La raffinerie Dangote annonce une quatrième baisse du prix du carburant en un mois

Quatre baisses de prix en quatre semaines : c’est le rythme affiché par la raffinerie Dangote depuis fin mai. Dans un communiqué officiel publié ce 2 juillet, l’entreprise annonce une nouvelle réduction de 50 nairas par litre du Premium Motor Spirit (PMS, essence), portant la baisse cumulée depuis le 30 mai à plus de 200 nairas par litre.

L’ajustement ne se limite pas à l’essence. Le gazole, ou Automotive Gas Oil (AGO), voit son prix reculer de 300 nairas par litre, tandis que le kérosène pour avions, le Jet A1, enregistre la baisse la plus marquée avec 520 nairas retranchés au litre. La raffinerie affirme réaffirmer par cette mesure « son engagement à faire bénéficier les Nigérians de prix équitables et durables ».

Un décalage assumé entre coûts et marché mondial

La raffinerie justifie ce mouvement par son mode d’approvisionnement. Le brut qu’elle transforme aujourd’hui a été acheté plusieurs semaines, voire plusieurs mois auparavant, à des prix bien supérieurs à ceux du marché actuel. Le coût de revient moyen atteignait 124,80 dollars le baril en mai et restait encore élevé à 95,25 dollars en juin, alors que la référence internationale s’établit désormais autour de 71 dollars. L’entreprise précise avoir « choisi d’absorber une part importante de ces coûts » pour protéger les consommateurs et stabiliser le marché intérieur.

Cette stratégie tranche avec la période mars-mai 2026, marquée par une volatilité extrême consécutive au conflit entre les États-Unis, Israël et l’Iran, déclenché le 28 février. Le prix ex-dépôt de l’essence Dangote avait alors bondi de 699 nairas en décembre 2025 à un pic de 1 175 nairas en mars, avant une série de dix-sept ajustements recensés sur l’année par la plateforme PetroleumPriceNG — six hausses et trois baisses rien qu’au premier trimestre. Une hausse à 1 350 nairas annoncée début mai avait même été annulée en quelques jours, montrant les difficultés du raffineur à fixer une trajectoire stable.

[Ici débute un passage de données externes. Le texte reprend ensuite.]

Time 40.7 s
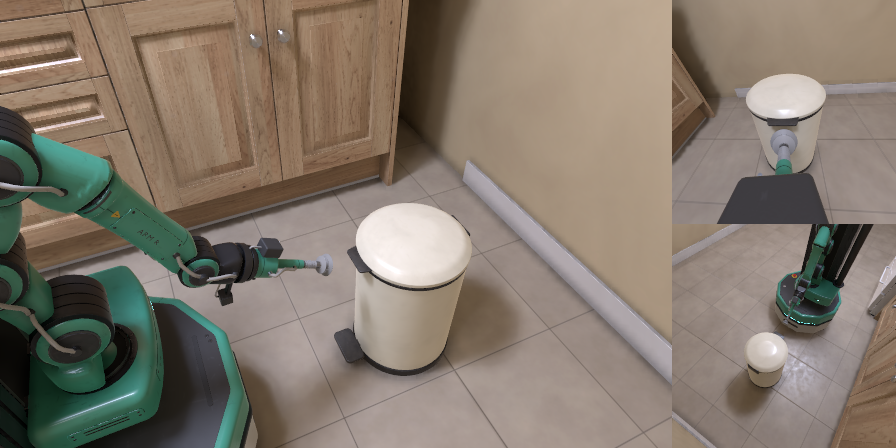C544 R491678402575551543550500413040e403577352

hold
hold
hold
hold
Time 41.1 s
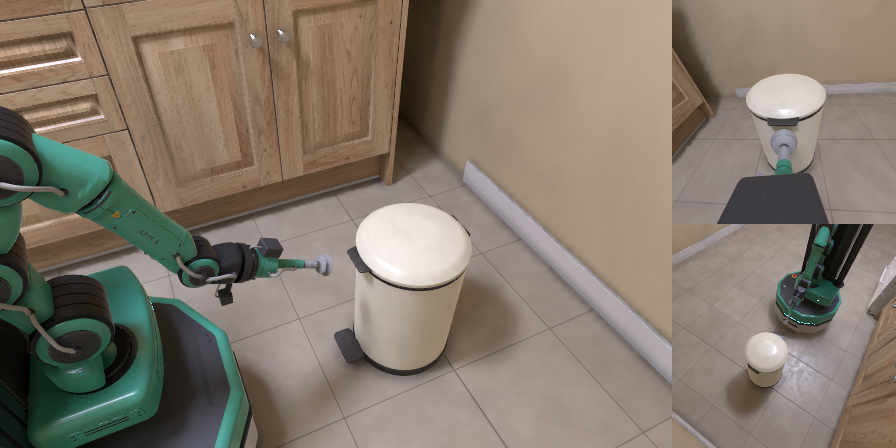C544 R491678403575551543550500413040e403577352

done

Une production qui dépasse déjà sa capacité de conception

Le communiqué souligne un changement structurel : la capacité de la raffinerie, conçue pour traiter 650 000 barils par jour, suffirait désormais « à couvrir la demande nationale ». Ce seuil nominal, atteint pour la première fois en février 2026, a depuis été dépassé : un test de performance certifié par les concédants de technologie de l’installation a confirmé début juin une capacité de traitement portée à 700 000 barils par jour. Une expansion vers 1,4 million de barils par jour est par ailleurs engagée, avec un objectif affiché d’ici fin 2028, ce qui ferait de Lekki la plus grande raffinerie au monde devant celle de Jamnagar en Inde.

Cette montée en puissance renforcerait, selon l’entreprise, la sécurité énergétique du Nigeria et éliminerait sa dépendance aux importations. Cet argument avait déjà été avancé en mars par des responsables de la filière pétrolière, qui présentaient la raffinerie comme un rempart contre les pénuries plutôt qu’une garantie de prix bas.

Dangote annonce anticiper une modération continue des prix, à mesure que des cargaisons de brut acquises à moindre coût entreront progressivement dans le cycle de production. Aucune date précise n’est toutefois avancée pour de nouveaux ajustements, l’entreprise se réservant la possibilité de revoir sa grille tarifaire au fil de l’évolution de ses stocks.